Pak Jokowi juga bercerita bahwa salah satu strategi pemerintahannya yg terpenting adalah membangun trust. Trust harus diraih. Trust bisa dibangun dengan dialog, memenuhi janji, dan menunjukkan bukti nyata. Setelah trust diperoleh, jalan akan semakin mudah. Begitulah cara dia menertibkan PKL yang sudah puluhan tahun mendominasi tata kota Solo. Ia jg adalah tipe orang yang mengutamakan substansi dan tidak terlalu peduli dengan kemasan apalagi pencitraan. Itulah yang membuat ia tampil beda, selalu bisa membuat terobosan.
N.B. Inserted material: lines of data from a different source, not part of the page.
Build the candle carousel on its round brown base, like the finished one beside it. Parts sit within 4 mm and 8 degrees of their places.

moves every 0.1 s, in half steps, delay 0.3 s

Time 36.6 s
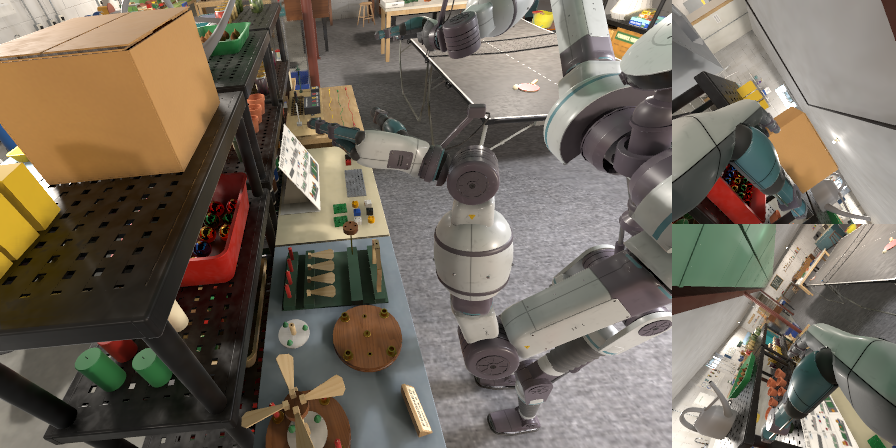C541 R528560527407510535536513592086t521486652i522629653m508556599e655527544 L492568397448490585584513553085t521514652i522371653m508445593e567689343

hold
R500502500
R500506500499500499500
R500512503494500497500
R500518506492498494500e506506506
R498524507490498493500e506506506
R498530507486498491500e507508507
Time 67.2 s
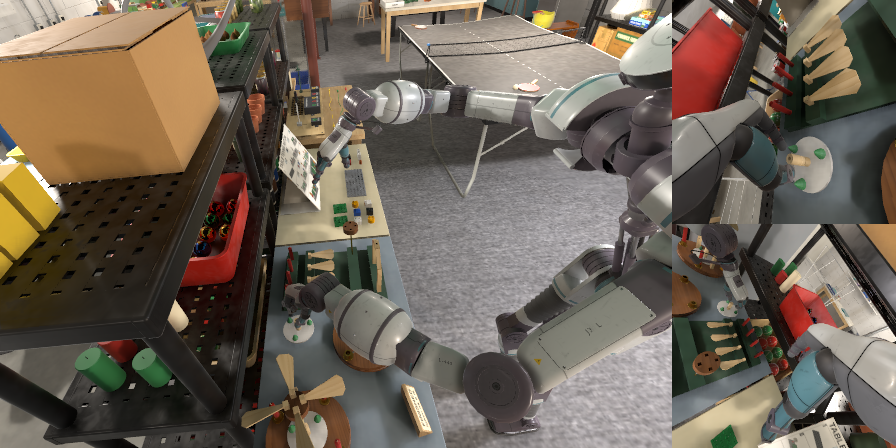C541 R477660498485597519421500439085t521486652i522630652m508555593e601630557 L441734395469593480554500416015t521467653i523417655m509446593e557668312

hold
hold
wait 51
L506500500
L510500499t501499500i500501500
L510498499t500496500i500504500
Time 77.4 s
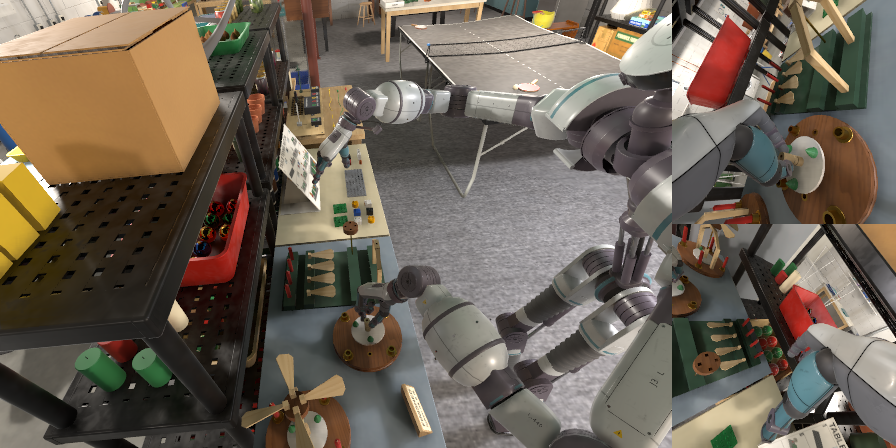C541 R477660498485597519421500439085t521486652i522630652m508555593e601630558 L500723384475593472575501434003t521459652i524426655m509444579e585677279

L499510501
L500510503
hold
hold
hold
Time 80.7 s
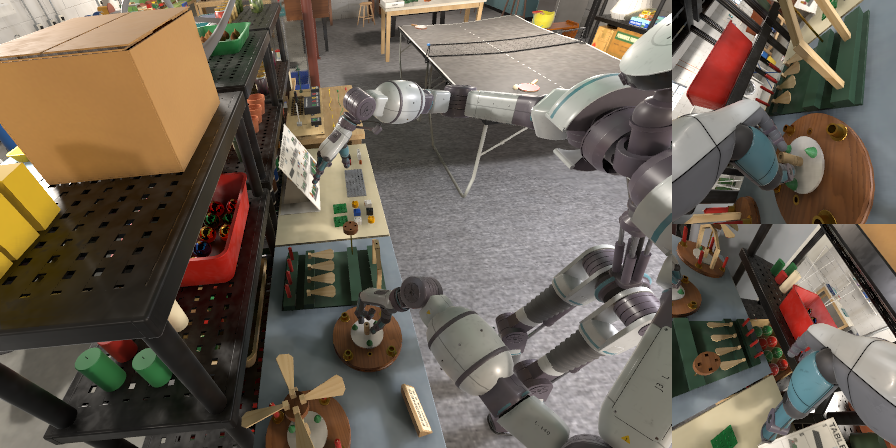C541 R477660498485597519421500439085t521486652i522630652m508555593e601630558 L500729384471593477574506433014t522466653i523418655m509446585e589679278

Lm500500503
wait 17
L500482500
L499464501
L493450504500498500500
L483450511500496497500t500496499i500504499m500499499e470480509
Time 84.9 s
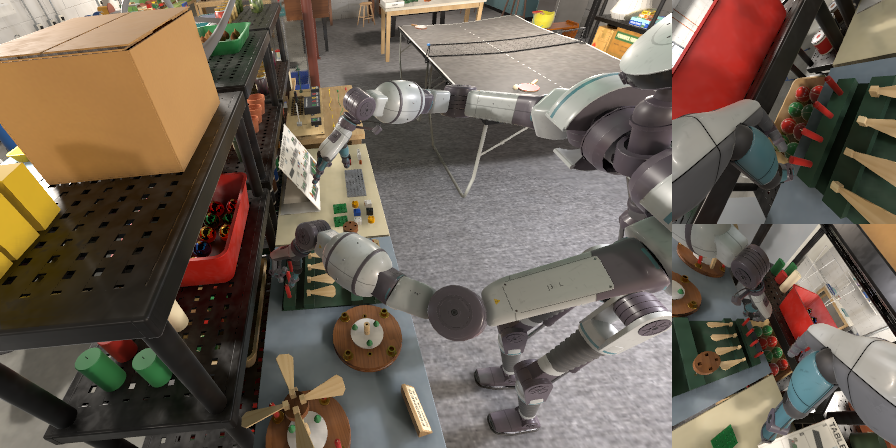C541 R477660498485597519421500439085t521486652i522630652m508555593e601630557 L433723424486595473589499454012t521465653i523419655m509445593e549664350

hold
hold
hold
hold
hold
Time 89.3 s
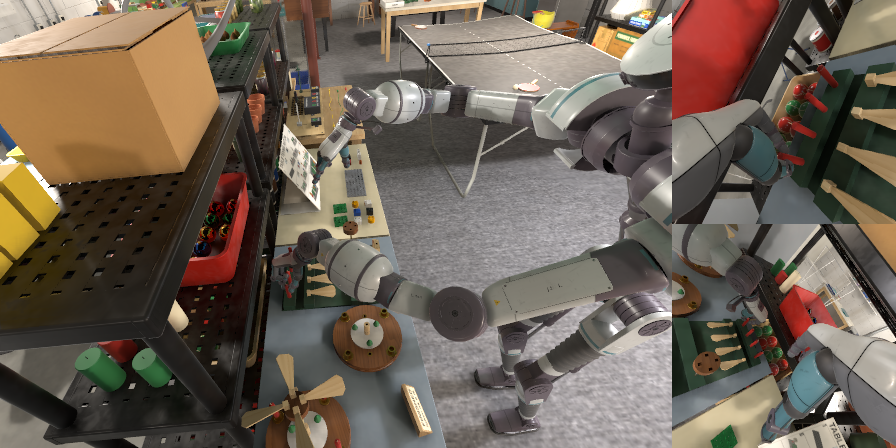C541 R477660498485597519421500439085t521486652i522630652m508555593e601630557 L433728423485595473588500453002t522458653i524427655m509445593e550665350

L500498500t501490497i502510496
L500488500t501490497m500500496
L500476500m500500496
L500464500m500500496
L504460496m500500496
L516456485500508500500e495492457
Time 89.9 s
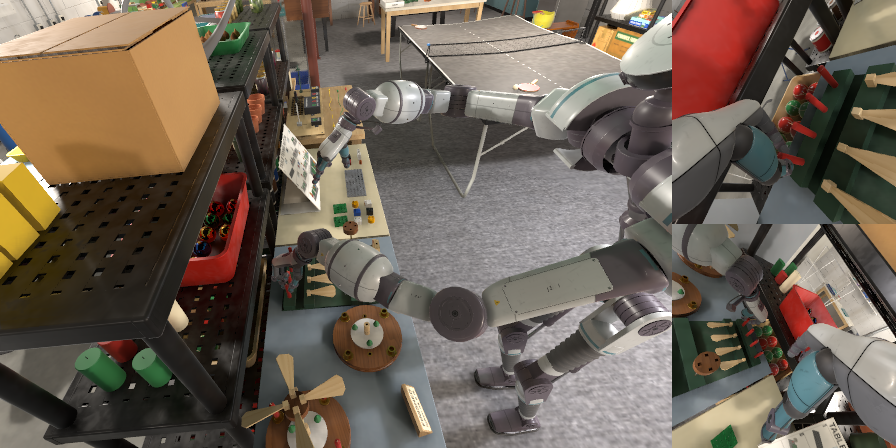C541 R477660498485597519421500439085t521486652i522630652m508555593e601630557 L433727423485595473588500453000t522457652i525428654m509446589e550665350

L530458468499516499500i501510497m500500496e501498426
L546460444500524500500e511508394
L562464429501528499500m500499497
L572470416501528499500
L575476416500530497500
Saya menyudahi dialog sore itu dengan kesan yang sangat mendalam. Sisa waktu traveling kami sempatkan mengunjungi “legacy” pak Jokowi di seantero kota Solo. Kami mengunjungi Taman Kota Balekambang di sebelah utara GOR Sriwedari, yang tampak seperti Central Park di New York dalam skala kecil:p. Tempat ini dulu penuh dengan gelandangan dan PSK, tapi sekarang jadi arena ruang publik bagi semua warga. Kami beli suvenir di Kampung Batik Kauman, yang gang-gangnya mengingatkan pada labirin di kota Roma menuju Trevi Fountain (ini lebay sih haha). Kami menikmati pedestrian di jl. slamet riyadi, menyaksikan bis trans-solo (sayang gak sempet naek). Kami nongkrong di Ngarsodipuro, pasar malam salah satu tempat Jokowi menampung PKL. Tempat ini juga jadi tempat ruang publik bagi warga. Ada remaja-remaja anggota komunitas breakdance yang lagi latihan, dll. Senang ngeliatnya. Warga kota jadi punya ruang publik selain Mal. Sangat sehat untuk perkembangan jiwa.
Semoga lebih banyak lagi ada sosok-sosok yang berkpribadian mandiri dan berjiwa merdeka seperti Jokowi di Republik ini.